MCP (Model Context Protocol)
A standard that lets AI models connect to external tools and services. Think of it as the plug that lets a model actually do things beyond generating text.
API (Application Programming Interface)
A way for different software systems to talk to each other. When an app uses AI behind the scenes, it's usually calling an API.
Generative AI
AI that creates new content — text, images, audio, code — rather than just classifying or sorting existing content.
Robotics
Physical devices — from robotic arms to edge sensors — that connect to AI models to make decisions and take action in the real world.
Markdown File
A simple text file format used to write structured documents. In the AI world, markdown files are how you create "skills" and reference documents that agents can read.
Data
The raw material used to train models. Could be images, text, numbers, or purchase history. The quality and quantity of your data determines how good your model will be.

Token Economics

AI services charge by tokens.

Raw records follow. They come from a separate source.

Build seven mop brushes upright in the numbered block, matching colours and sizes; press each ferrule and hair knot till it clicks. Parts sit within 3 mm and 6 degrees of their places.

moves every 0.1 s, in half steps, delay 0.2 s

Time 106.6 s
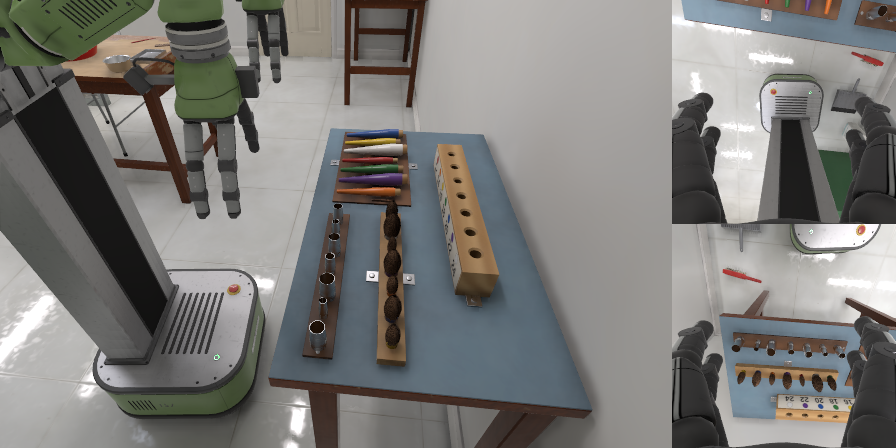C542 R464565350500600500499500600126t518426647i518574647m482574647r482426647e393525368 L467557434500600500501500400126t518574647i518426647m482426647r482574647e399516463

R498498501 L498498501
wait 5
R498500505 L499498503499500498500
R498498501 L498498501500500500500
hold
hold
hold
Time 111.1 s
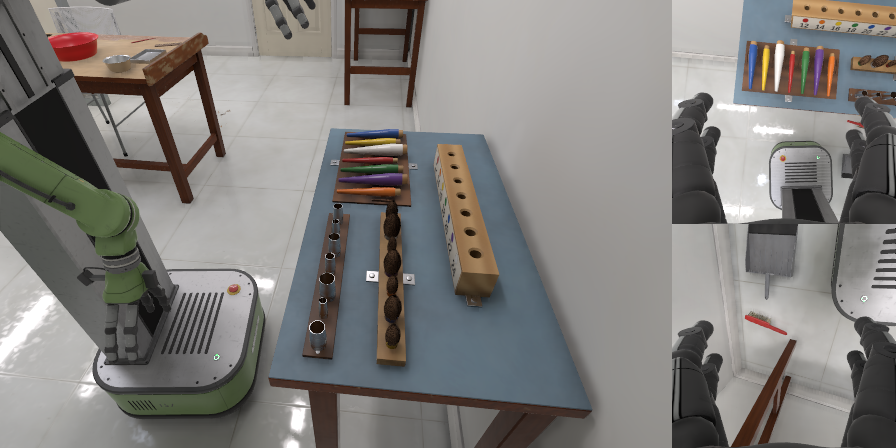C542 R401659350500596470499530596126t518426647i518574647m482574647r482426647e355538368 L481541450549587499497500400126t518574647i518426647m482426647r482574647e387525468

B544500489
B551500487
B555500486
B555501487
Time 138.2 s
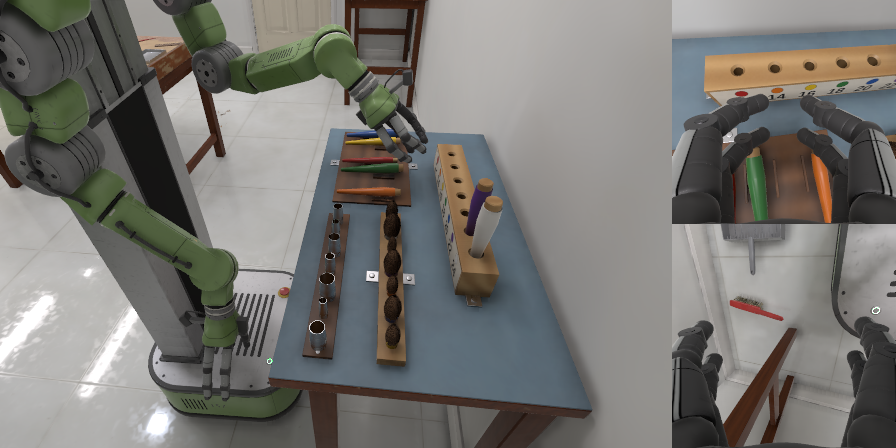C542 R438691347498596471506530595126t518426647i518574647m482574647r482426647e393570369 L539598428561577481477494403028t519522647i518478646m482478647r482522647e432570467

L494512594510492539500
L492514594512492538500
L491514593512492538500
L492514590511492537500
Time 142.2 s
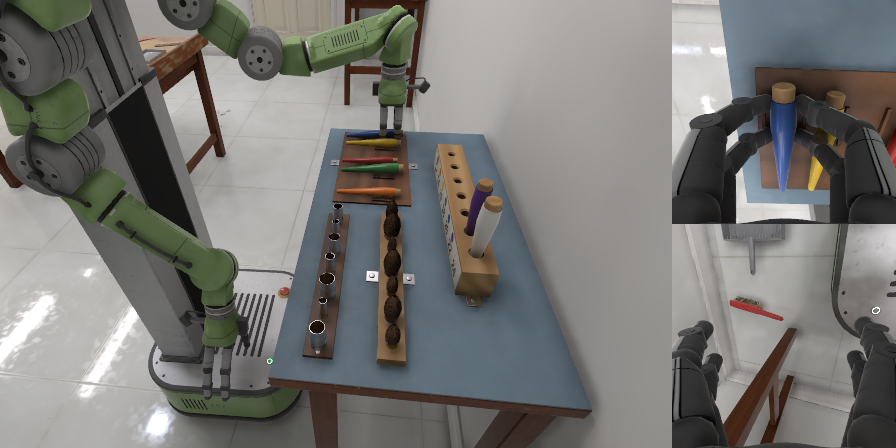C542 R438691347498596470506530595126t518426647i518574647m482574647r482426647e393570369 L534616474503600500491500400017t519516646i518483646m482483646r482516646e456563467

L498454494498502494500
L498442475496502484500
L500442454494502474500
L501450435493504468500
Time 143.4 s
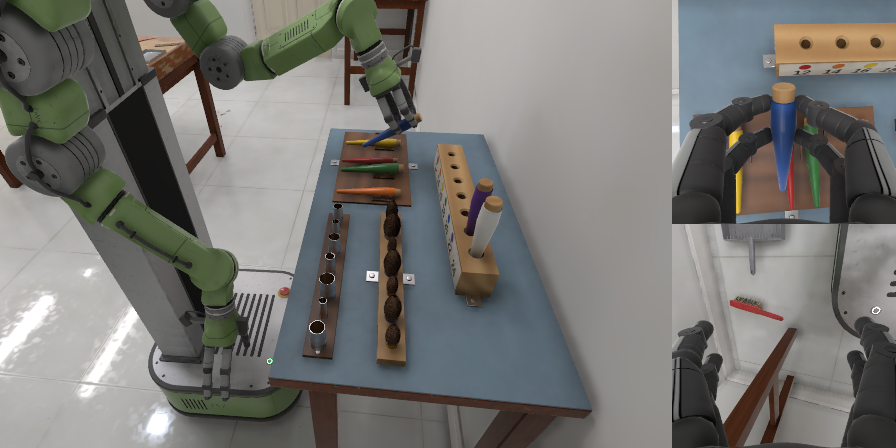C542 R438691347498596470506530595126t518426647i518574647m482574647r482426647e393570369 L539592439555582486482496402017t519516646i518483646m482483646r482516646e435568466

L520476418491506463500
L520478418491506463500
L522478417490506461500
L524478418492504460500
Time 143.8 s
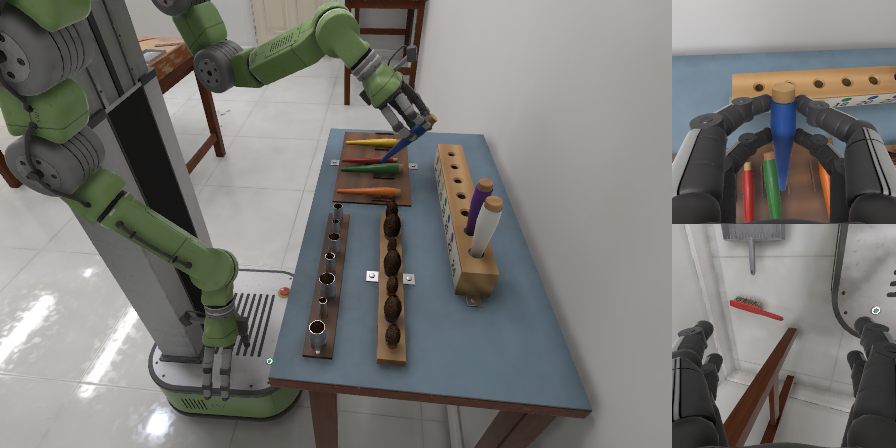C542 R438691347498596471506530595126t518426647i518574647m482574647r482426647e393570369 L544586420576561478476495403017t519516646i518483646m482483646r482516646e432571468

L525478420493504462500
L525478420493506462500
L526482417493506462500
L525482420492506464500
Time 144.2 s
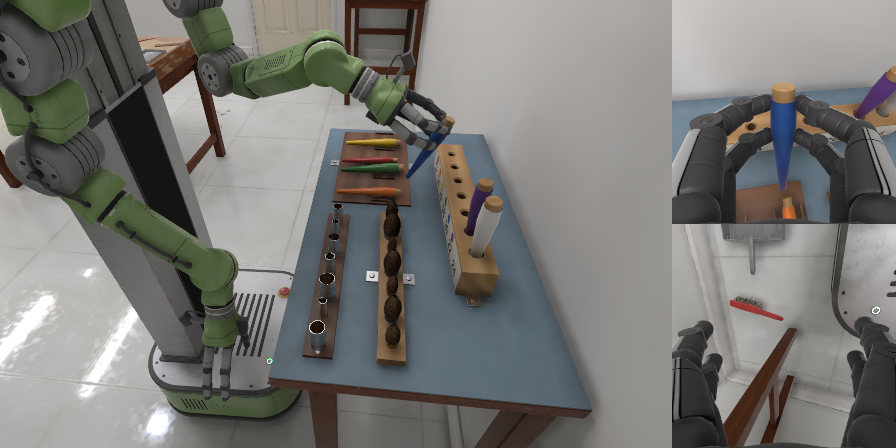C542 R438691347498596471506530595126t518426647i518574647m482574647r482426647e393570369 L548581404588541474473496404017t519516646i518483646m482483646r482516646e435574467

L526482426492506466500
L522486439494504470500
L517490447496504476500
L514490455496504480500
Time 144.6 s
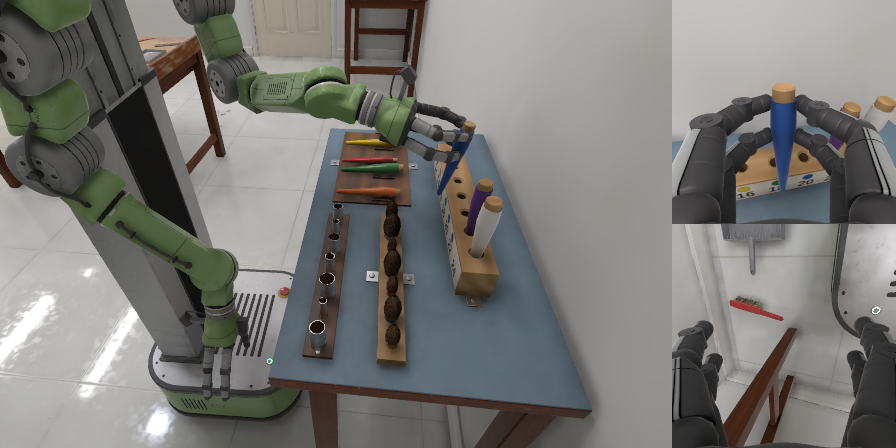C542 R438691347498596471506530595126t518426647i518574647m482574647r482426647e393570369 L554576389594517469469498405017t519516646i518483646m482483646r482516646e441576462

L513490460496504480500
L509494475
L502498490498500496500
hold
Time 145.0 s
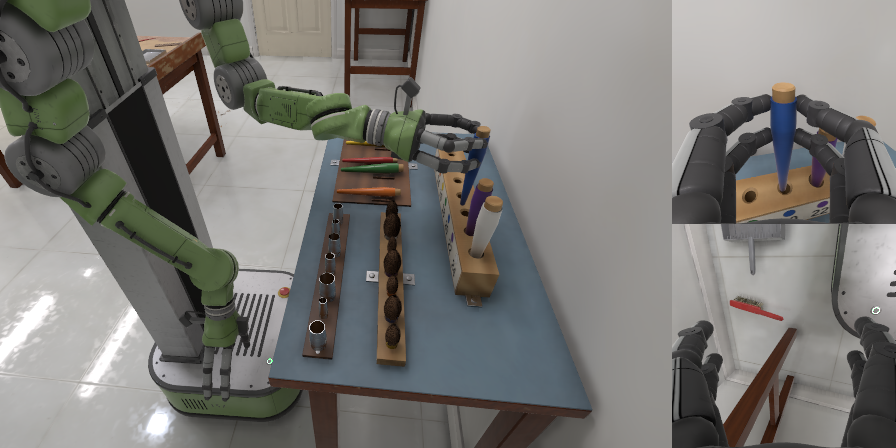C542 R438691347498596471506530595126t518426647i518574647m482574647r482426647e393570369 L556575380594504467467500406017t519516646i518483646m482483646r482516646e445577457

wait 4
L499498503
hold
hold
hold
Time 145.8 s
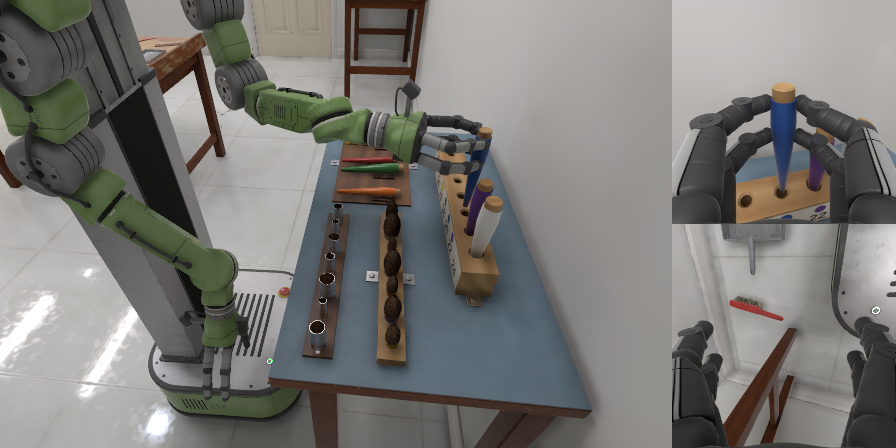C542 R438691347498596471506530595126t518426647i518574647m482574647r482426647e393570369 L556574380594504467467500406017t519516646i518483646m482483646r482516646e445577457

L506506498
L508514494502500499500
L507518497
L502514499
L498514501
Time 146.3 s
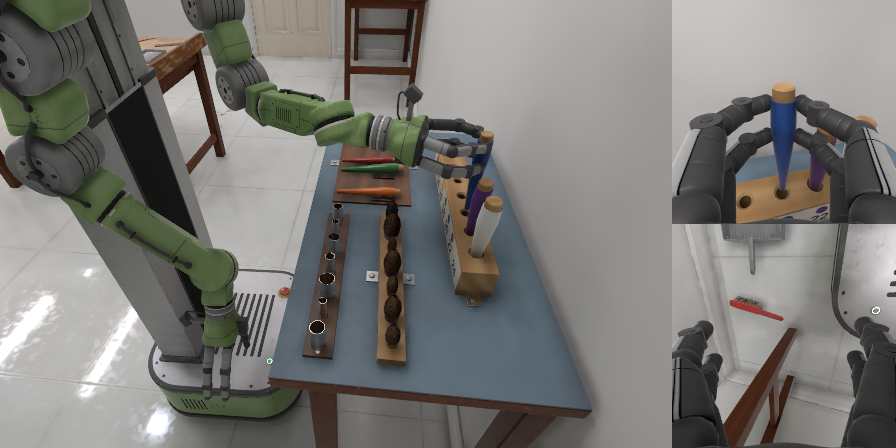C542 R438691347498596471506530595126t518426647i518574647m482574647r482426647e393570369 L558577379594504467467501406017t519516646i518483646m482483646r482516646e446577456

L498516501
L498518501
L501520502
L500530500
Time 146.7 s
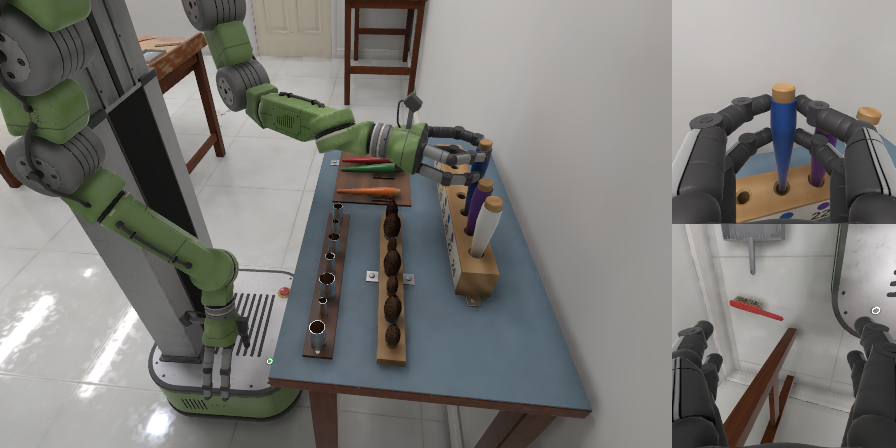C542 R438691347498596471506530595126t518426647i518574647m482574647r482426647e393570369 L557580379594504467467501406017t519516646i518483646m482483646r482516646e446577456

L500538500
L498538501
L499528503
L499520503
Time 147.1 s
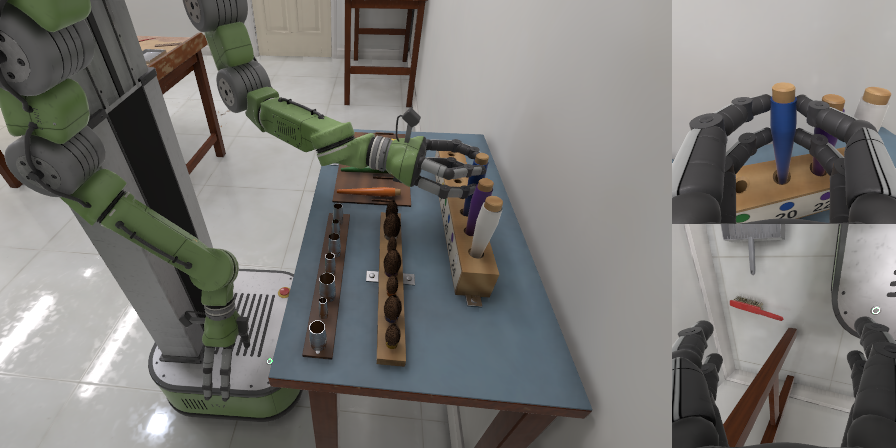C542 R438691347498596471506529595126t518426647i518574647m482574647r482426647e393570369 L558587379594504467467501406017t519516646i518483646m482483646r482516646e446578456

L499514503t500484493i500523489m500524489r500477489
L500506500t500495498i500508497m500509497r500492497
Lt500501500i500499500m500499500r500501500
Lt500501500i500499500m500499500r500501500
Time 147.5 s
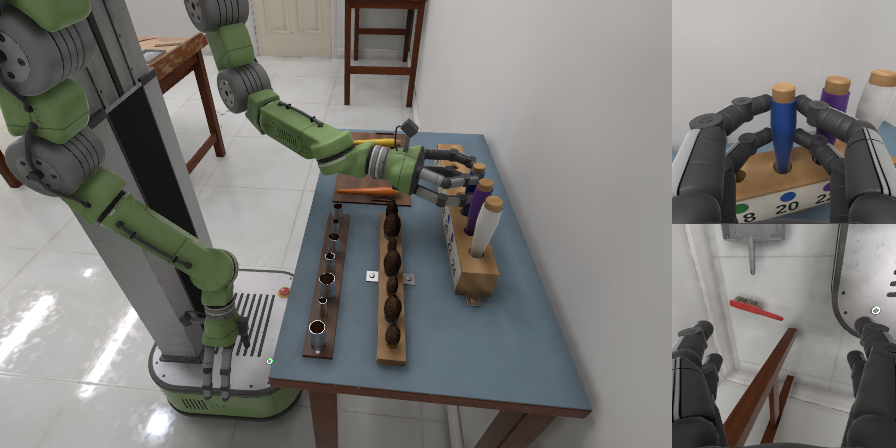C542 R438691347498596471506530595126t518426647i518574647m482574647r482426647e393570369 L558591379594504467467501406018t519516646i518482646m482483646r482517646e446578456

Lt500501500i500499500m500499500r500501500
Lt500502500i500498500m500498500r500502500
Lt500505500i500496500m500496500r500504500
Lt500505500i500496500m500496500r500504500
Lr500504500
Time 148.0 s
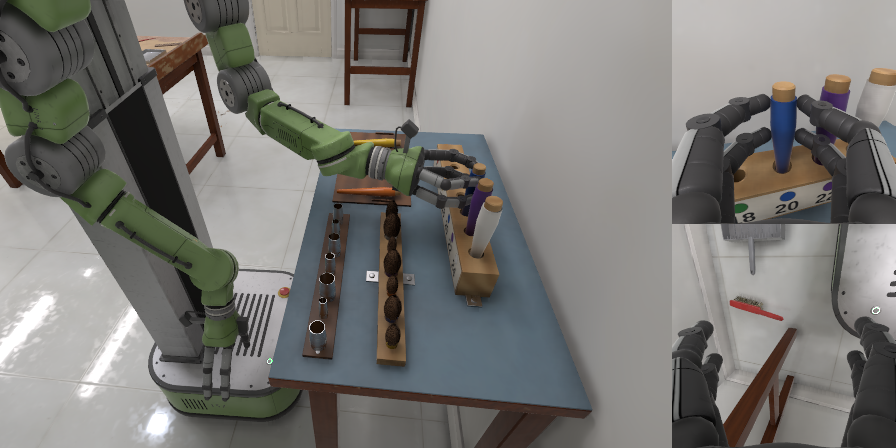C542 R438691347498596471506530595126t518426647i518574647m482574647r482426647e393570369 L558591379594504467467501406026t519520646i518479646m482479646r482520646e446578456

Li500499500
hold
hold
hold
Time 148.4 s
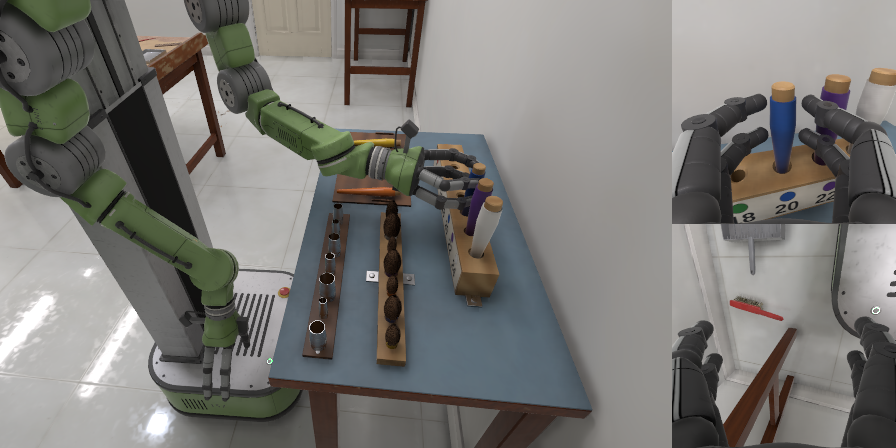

Free plans and subscriptions are really about token allotments. Hit your limit and you pay more or get cut off.

Monthly Subscription

Flat fee (e.g., $20/mo) with a set token allowance. Simple and predictable.

Per-Token Usage

Pay as you go (e.g., $3/M input tokens, $15/M output tokens). Scales with usage.

Fun fact

The average person processes ~40M words/year (speaking, hearing, reading, thinking, writing). At ~$1/M tokens, that's roughly $40 worth of AI processing — compared to $50K–$100K in salary for a knowledge worker.

Key Themes

1

AI as a life skill, not just a tool

Framed through the food/gardening analogy — understand how it works, not just how to use it.

2

Models are not new

Text prediction, recommendations, and classification have been around for years.

3

Tokens = the currency of AI

Understanding input/output economics is foundational to using AI wisely.

4

Agents are the future

Moving from asking questions to delegating tasks.

5

Own your pipeline

The long game is hosting your own models, data, and agents.

6

Security in perspective

Your phone already knows everything. Be smart, but don't freeze.

7

Community-rooted

Everything ties back to how villages and families can use this.